Selon l’Organisation mondiale de la santé (OMS), les maladies congénitales sont des anomalies structurelles ou fonctionnelles (comprenant aussi des troubles métaboliques) qui surviennent durant la vie intra utérine et peuvent être identifiées avant la naissance, à la naissance ou plus tard dans la vie. Elles constituent un groupe hétérogène de troubles du développement, qui peuvent être causés par des anomalies monogéniques, des anomalies chromosomiques, une hérédité multifactorielle, des agents tératogènes environnementaux ou une malnutrition en micronutriments.

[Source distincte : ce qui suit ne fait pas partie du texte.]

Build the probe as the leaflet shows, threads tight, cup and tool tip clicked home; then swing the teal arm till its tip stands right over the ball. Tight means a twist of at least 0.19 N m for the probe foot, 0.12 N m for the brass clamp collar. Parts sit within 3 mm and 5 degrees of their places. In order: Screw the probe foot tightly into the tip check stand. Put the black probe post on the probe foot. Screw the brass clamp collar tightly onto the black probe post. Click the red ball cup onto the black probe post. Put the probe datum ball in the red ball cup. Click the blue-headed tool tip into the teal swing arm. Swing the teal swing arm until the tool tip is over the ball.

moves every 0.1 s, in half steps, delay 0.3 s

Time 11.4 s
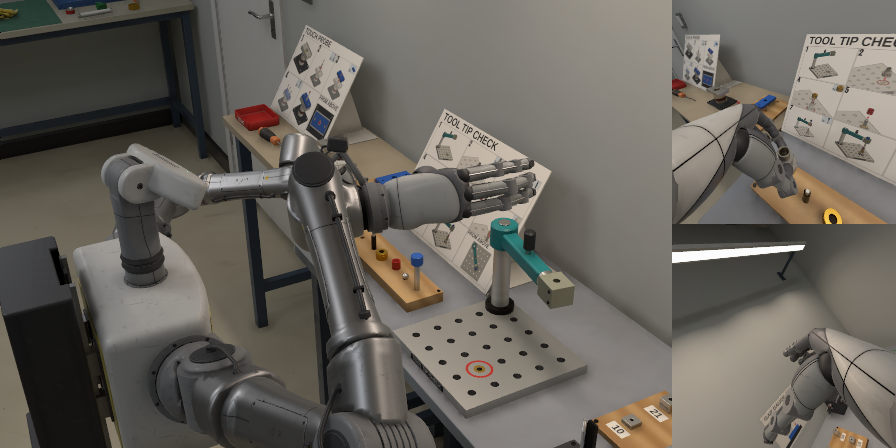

L’OMS estime à plus de 300 000 le nombre de nouveau-nés mourant chaque année avant l’âge de 28 jours à cause d’anomalies congénitales. A titre d’exemple, les principaux troubles congénitaux sont répertoriés dans le tableau suivant. Parmi les plus couramment rencontrés, on retrouve ceux qui concernent le cœur, le tube neural ainsi que le syndrome de Down (Trisomie 21). [1][2]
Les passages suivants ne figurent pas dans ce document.